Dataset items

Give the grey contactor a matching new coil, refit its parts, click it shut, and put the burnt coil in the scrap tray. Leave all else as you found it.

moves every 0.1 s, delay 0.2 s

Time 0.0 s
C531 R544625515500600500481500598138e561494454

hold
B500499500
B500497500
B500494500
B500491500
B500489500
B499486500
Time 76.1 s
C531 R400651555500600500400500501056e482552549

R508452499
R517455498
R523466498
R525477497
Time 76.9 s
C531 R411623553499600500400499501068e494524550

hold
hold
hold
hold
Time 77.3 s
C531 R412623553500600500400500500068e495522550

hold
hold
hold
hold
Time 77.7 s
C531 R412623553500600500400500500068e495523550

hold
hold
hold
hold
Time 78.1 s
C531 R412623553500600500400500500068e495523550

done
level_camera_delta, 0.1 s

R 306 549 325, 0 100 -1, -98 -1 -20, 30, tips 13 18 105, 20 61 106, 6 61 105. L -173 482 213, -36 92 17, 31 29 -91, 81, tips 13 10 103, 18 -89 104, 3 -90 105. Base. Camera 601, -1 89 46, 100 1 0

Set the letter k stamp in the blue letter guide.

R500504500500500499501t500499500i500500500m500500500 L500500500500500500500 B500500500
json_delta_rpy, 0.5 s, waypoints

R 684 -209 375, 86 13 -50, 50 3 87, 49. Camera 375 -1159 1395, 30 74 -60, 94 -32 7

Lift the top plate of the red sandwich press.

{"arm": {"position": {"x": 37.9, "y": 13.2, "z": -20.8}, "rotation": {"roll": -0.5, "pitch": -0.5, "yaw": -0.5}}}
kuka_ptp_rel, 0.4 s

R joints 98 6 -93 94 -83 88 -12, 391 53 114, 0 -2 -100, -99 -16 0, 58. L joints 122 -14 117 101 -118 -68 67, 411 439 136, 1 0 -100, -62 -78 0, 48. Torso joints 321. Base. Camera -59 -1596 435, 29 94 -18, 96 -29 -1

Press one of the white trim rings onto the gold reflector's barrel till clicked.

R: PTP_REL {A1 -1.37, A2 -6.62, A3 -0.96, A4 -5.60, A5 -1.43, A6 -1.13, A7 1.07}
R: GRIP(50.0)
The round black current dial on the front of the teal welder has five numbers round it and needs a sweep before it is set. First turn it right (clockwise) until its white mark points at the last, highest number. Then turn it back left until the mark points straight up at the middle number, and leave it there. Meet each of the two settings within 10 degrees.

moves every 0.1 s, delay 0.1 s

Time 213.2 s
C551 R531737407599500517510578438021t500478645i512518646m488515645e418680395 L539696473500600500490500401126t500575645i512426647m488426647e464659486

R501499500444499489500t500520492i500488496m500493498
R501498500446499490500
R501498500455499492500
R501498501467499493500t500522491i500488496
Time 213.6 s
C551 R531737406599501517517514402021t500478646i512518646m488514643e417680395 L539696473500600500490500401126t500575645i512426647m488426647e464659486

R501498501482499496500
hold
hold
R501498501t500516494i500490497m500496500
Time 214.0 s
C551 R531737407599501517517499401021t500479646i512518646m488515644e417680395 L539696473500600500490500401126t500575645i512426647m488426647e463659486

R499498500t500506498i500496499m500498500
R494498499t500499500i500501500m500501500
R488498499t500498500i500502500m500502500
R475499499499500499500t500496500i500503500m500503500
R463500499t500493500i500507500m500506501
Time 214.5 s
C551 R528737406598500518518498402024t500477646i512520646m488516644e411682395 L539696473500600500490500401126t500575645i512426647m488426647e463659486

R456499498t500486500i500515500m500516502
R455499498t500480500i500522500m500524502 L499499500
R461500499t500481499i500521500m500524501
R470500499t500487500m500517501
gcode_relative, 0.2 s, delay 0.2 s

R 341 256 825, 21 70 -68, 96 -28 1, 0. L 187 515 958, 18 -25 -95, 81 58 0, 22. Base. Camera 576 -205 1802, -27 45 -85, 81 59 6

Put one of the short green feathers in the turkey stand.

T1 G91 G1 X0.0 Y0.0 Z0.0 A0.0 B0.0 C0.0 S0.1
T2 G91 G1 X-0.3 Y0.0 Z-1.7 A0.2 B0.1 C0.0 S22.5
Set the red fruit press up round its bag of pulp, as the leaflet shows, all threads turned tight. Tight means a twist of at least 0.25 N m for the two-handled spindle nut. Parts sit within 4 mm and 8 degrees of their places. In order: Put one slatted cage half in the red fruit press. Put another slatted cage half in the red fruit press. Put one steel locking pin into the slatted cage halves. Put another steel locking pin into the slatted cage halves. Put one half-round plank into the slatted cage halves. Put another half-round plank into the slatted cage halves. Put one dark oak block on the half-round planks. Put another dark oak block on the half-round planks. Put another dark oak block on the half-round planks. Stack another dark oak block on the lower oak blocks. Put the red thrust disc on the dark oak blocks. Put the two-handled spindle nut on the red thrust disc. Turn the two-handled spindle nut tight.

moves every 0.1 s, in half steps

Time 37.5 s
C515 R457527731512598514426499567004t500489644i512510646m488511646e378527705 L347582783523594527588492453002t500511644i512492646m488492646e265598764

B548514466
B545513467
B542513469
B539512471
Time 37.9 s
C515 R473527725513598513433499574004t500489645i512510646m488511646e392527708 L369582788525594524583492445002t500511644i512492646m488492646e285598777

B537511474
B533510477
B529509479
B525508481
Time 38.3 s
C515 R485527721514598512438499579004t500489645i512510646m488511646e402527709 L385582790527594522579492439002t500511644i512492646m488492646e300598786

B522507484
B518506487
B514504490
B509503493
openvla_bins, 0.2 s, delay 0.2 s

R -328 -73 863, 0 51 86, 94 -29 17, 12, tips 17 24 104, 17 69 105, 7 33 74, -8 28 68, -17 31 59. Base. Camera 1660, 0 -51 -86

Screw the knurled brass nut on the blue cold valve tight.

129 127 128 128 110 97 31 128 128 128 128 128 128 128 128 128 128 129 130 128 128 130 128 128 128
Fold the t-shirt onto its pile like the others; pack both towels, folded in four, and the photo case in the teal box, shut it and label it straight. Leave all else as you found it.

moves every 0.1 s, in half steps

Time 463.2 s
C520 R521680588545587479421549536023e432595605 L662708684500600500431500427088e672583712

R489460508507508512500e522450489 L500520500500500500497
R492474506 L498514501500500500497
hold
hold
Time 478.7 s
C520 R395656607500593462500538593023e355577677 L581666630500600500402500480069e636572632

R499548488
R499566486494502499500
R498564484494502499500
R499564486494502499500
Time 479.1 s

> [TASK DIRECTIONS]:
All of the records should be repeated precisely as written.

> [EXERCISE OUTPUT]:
Give the grey contactor a matching new coil, refit its parts, click it shut, and put the burnt coil in the scrap tray. Leave all else as you found it.

moves every 0.1 s, delay 0.2 s

Time 0.0 s
C531 R544625515500600500481500598138e561494454

hold
B500499500
B500497500
B500494500
B500491500
B500489500
B499486500
Time 76.1 s
C531 R400651555500600500400500501056e482552549

R508452499
R517455498
R523466498
R525477497
Time 76.9 s
C531 R411623553499600500400499501068e494524550

hold
hold
hold
hold
Time 77.3 s
C531 R412623553500600500400500500068e495522550

hold
hold
hold
hold
Time 77.7 s
C531 R412623553500600500400500500068e495523550

hold
hold
hold
hold
Time 78.1 s
C531 R412623553500600500400500500068e495523550

done
level_camera_delta, 0.1 s

R 306 549 325, 0 100 -1, -98 -1 -20, 30, tips 13 18 105, 20 61 106, 6 61 105. L -173 482 213, -36 92 17, 31 29 -91, 81, tips 13 10 103, 18 -89 104, 3 -90 105. Base. Camera 601, -1 89 46, 100 1 0

Set the letter k stamp in the blue letter guide.

R500504500500500499501t500499500i500500500m500500500 L500500500500500500500 B500500500
json_delta_rpy, 0.5 s, waypoints

R 684 -209 375, 86 13 -50, 50 3 87, 49. Camera 375 -1159 1395, 30 74 -60, 94 -32 7

Lift the top plate of the red sandwich press.

{"arm": {"position": {"x": 37.9, "y": 13.2, "z": -20.8}, "rotation": {"roll": -0.5, "pitch": -0.5, "yaw": -0.5}}}
kuka_ptp_rel, 0.4 s

R joints 98 6 -93 94 -83 88 -12, 391 53 114, 0 -2 -100, -99 -16 0, 58. L joints 122 -14 117 101 -118 -68 67, 411 439 136, 1 0 -100, -62 -78 0, 48. Torso joints 321. Base. Camera -59 -1596 435, 29 94 -18, 96 -29 -1

Press one of the white trim rings onto the gold reflector's barrel till clicked.

R: PTP_REL {A1 -1.37, A2 -6.62, A3 -0.96, A4 -5.60, A5 -1.43, A6 -1.13, A7 1.07}
R: GRIP(50.0)
The round black current dial on the front of the teal welder has five numbers round it and needs a sweep before it is set. First turn it right (clockwise) until its white mark points at the last, highest number. Then turn it back left until the mark points straight up at the middle number, and leave it there. Meet each of the two settings within 10 degrees.

moves every 0.1 s, delay 0.1 s

Time 213.2 s
C551 R531737407599500517510578438021t500478645i512518646m488515645e418680395 L539696473500600500490500401126t500575645i512426647m488426647e464659486

R501499500444499489500t500520492i500488496m500493498
R501498500446499490500
R501498500455499492500
R501498501467499493500t500522491i500488496
Time 213.6 s
C551 R531737406599501517517514402021t500478646i512518646m488514643e417680395 L539696473500600500490500401126t500575645i512426647m488426647e464659486

R501498501482499496500
hold
hold
R501498501t500516494i500490497m500496500
Time 214.0 s
C551 R531737407599501517517499401021t500479646i512518646m488515644e417680395 L539696473500600500490500401126t500575645i512426647m488426647e463659486

R499498500t500506498i500496499m500498500
R494498499t500499500i500501500m500501500
R488498499t500498500i500502500m500502500
R475499499499500499500t500496500i500503500m500503500
R463500499t500493500i500507500m500506501
Time 214.5 s
C551 R528737406598500518518498402024t500477646i512520646m488516644e411682395 L539696473500600500490500401126t500575645i512426647m488426647e463659486

R456499498t500486500i500515500m500516502
R455499498t500480500i500522500m500524502 L499499500
R461500499t500481499i500521500m500524501
R470500499t500487500m500517501
gcode_relative, 0.2 s, delay 0.2 s

R 341 256 825, 21 70 -68, 96 -28 1, 0. L 187 515 958, 18 -25 -95, 81 58 0, 22. Base. Camera 576 -205 1802, -27 45 -85, 81 59 6

Put one of the short green feathers in the turkey stand.

T1 G91 G1 X0.0 Y0.0 Z0.0 A0.0 B0.0 C0.0 S0.1
T2 G91 G1 X-0.3 Y0.0 Z-1.7 A0.2 B0.1 C0.0 S22.5
Set the red fruit press up round its bag of pulp, as the leaflet shows, all threads turned tight. Tight means a twist of at least 0.25 N m for the two-handled spindle nut. Parts sit within 4 mm and 8 degrees of their places. In order: Put one slatted cage half in the red fruit press. Put another slatted cage half in the red fruit press. Put one steel locking pin into the slatted cage halves. Put another steel locking pin into the slatted cage halves. Put one half-round plank into the slatted cage halves. Put another half-round plank into the slatted cage halves. Put one dark oak block on the half-round planks. Put another dark oak block on the half-round planks. Put another dark oak block on the half-round planks. Stack another dark oak block on the lower oak blocks. Put the red thrust disc on the dark oak blocks. Put the two-handled spindle nut on the red thrust disc. Turn the two-handled spindle nut tight.

moves every 0.1 s, in half steps

Time 37.5 s
C515 R457527731512598514426499567004t500489644i512510646m488511646e378527705 L347582783523594527588492453002t500511644i512492646m488492646e265598764

B548514466
B545513467
B542513469
B539512471
Time 37.9 s
C515 R473527725513598513433499574004t500489645i512510646m488511646e392527708 L369582788525594524583492445002t500511644i512492646m488492646e285598777

B537511474
B533510477
B529509479
B525508481
Time 38.3 s
C515 R485527721514598512438499579004t500489645i512510646m488511646e402527709 L385582790527594522579492439002t500511644i512492646m488492646e300598786

B522507484
B518506487
B514504490
B509503493
openvla_bins, 0.2 s, delay 0.2 s

R -328 -73 863, 0 51 86, 94 -29 17, 12, tips 17 24 104, 17 69 105, 7 33 74, -8 28 68, -17 31 59. Base. Camera 1660, 0 -51 -86

Screw the knurled brass nut on the blue cold valve tight.

129 127 128 128 110 97 31 128 128 128 128 128 128 128 128 128 128 129 130 128 128 130 128 128 128
Fold the t-shirt onto its pile like the others; pack both towels, folded in four, and the photo case in the teal box, shut it and label it straight. Leave all else as you found it.

moves every 0.1 s, in half steps

Time 463.2 s
C520 R521680588545587479421549536023e432595605 L662708684500600500431500427088e672583712

R489460508507508512500e522450489 L500520500500500500497
R492474506 L498514501500500500497
hold
hold
Time 478.7 s
C520 R395656607500593462500538593023e355577677 L581666630500600500402500480069e636572632

R499548488
R499566486494502499500
R498564484494502499500
R499564486494502499500
Time 479.1 s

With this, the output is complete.